Coming Home, Going Home
by Roch Carrier
translation by Donald Webb
As much as any author, Roch Carrier has succeeded in bridging the “two solitudes” — les deux solitudes — that distinguish Canada as a nation. His short story Le Chandail — “The Hockey Sweater” — has become a classic of Canadian literature. It appears in the collection Les Enfants du bonhomme dans la lune — “The Children of the Man in the Moon.” which recounts a young boy’s and young man’s experiences. This is the first story in that collection. It is slightly abridged in this translation.
After my first day of school I ran home with my reading book in hand. “Mama, I’ve learned to read!” I proclaimed.
“This is an important day,” she answered, “I want your father to be here to see.”
We waited for him. As soon as we heard his footsteps on the front porch, my first reading book was open on my lap, and I had my finger on the first letter of a short sentence.
“Your boy learned to read today,” my mother told him. She was as nervous as I was.
“Well,” said my father, “things happen quickly these days. Soon enough, son, you’ll be doing like me, reading the newspaper upside down while you sleep!”
“Listen,” I said. And I read the sentence I had learned in school that day, with Sister Brigitte.
My father looked at my mother. My mother did not come and give her son a kiss. And I had learned to read so quickly.
“What’s that?” my father asked.
“I’d say it sounds like English,” said my mother. “Show me your book.” She read the sentence I had learned to decipher. “I still say you’re reading like an English boy. Try again.”
I reread the short sentence.
“But you are reading with an English accent!” my mother exclaimed.
“I’m reading the way Sister Brigitte taught me.”
“Dis-moé pas qu’i’ va apprendre sa langue maternelle en anglais ! — Don’t tell me he’s going to learn his mother tongue in English!” my father protested.
I had noticed that Sister Brigitte did not talk like us, but that was quite normal.

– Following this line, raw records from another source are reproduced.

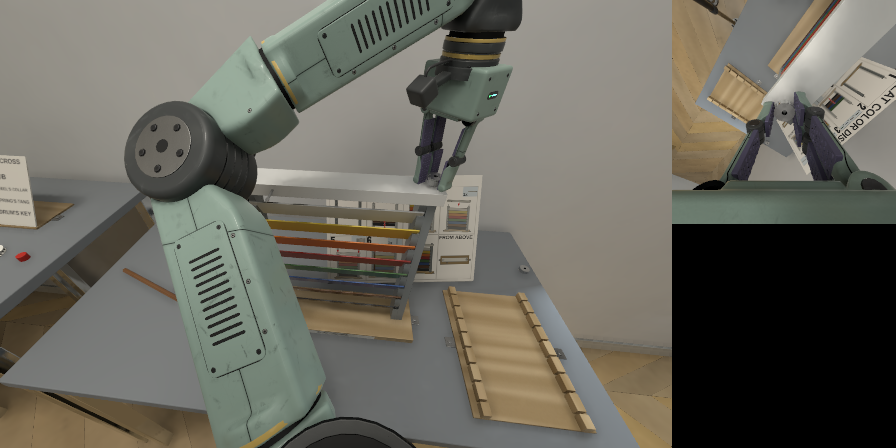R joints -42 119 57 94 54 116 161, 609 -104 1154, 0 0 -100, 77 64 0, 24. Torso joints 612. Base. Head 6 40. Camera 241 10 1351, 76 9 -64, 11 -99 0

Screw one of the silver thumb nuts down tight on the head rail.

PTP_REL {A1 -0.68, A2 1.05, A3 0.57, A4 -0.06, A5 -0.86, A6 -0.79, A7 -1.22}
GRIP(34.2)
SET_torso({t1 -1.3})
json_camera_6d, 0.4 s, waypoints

We knew that the nuns did nothing like other people: they didn’t dress like other people, they didn’t get married or have children, and they always lived out of the way, hidden. Did Sister Brigitte have an English accent? How could I have known? I had never heard a single word of English.

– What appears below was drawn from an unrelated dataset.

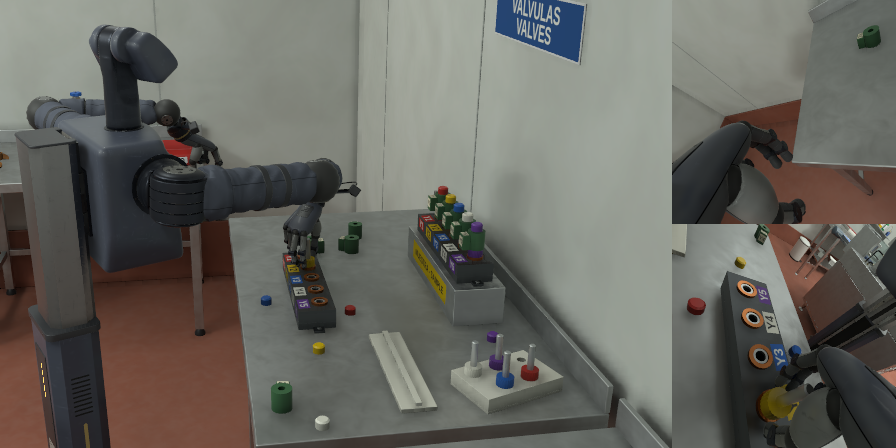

My parents began to whisper to each other that Sister Brigitte was Irish and had not even been born in Canada.
* * *
“Sister Brigitte, where is Ireland?”
She put down her book. “Ireland is the country where my parents, grandparents and great-grandparents were born. I was born in Ireland, too. When I was a child, like you, I lived in Ireland. We had horses and sheep. Then the Lord asked me if I wanted to become a nun. I accepted. Then I left my family. I forgot Ireland and my village.”
“Forgot your village?” I could see in her eyes she did not want to answer.

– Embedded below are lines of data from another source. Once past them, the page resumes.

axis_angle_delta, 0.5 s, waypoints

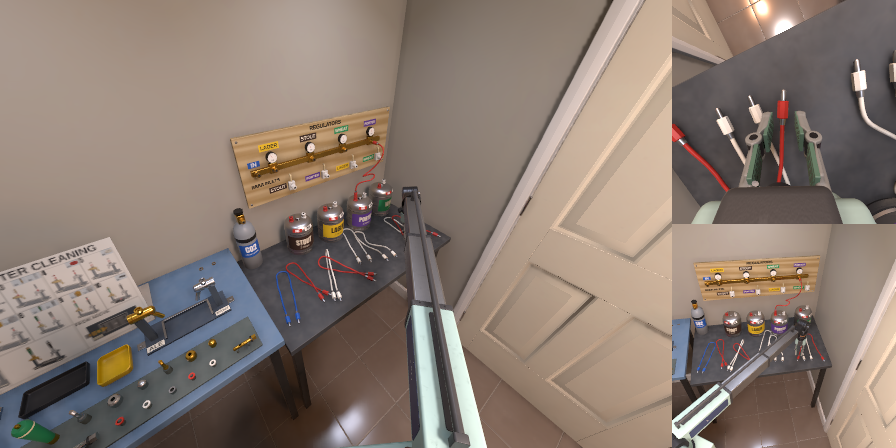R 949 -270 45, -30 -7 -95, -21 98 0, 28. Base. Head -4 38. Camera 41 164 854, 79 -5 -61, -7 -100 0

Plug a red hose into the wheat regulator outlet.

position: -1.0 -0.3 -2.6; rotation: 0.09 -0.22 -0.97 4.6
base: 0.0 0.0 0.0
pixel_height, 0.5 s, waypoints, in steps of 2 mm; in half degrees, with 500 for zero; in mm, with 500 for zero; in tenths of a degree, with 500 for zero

“God has not seen fit to take me back there.”
“You must miss your country. Sister Brigitte, you are older than some of our grandparents! Will you return to Ireland before you die?”
The old nun must have seen in my face that death was so distant for me that I could talk about it with no concern, as if it were the grass or sky. She said only, “Let’s go on with our reading lesson. Irish schoolchildren are not as as scatterbrained as you.”
* * *
After Christmas vacation, Sister Brigitte was ill. She had lost her memory. We weren’t surprised. We knew that old people lose their memory, and Sister Brigitte had taught some of our grandparents.
At the end of January, the nuns of the convent noticed that Sister Brigitte was not in her room. They looked for her everywhere. Outdoors, a storm was blowing gusts of snow over the houses; you couldn’t see heaven or earth, as the saying goes.
Sister Brigitte had gone out into the storm. Some men from the village found her dark form in the powdery snow. She was barefoot. They asked her, “Où alliez-vous ?”
She answered, “Home. To Ireland.”
Copyright © by Roch Carrier
in Les Enfants du bonhomme dans la lune
Montreal: Stanké, 1976
Translator’s notes:
The father's “protest” is quoted in the original to give the flavour of the dialect. The men who rescue Sister Brigitte ask her a question that must be left untranslated; the meaning of the question is obvious from her reply, and the fact that she answers in English is of paramount importance.
The original title of the story is quite prosaic: La Religieuse qui retourna en Irlande. The title I have chosen summarizes the story but is, ironically, impossible in French.
Why Ireland? It is not strange that Sister Brigitte would be Irish. In a recent Winter Olympics, one of the television commentators seemed a little perplexed that one of the Canadian athletes had an Irish name but spoke only French. There may have been a historical reason for it. In the 19th century and later, many Irish orphans were adopted by French-Canadian families, who allowed the children to retain their original family names.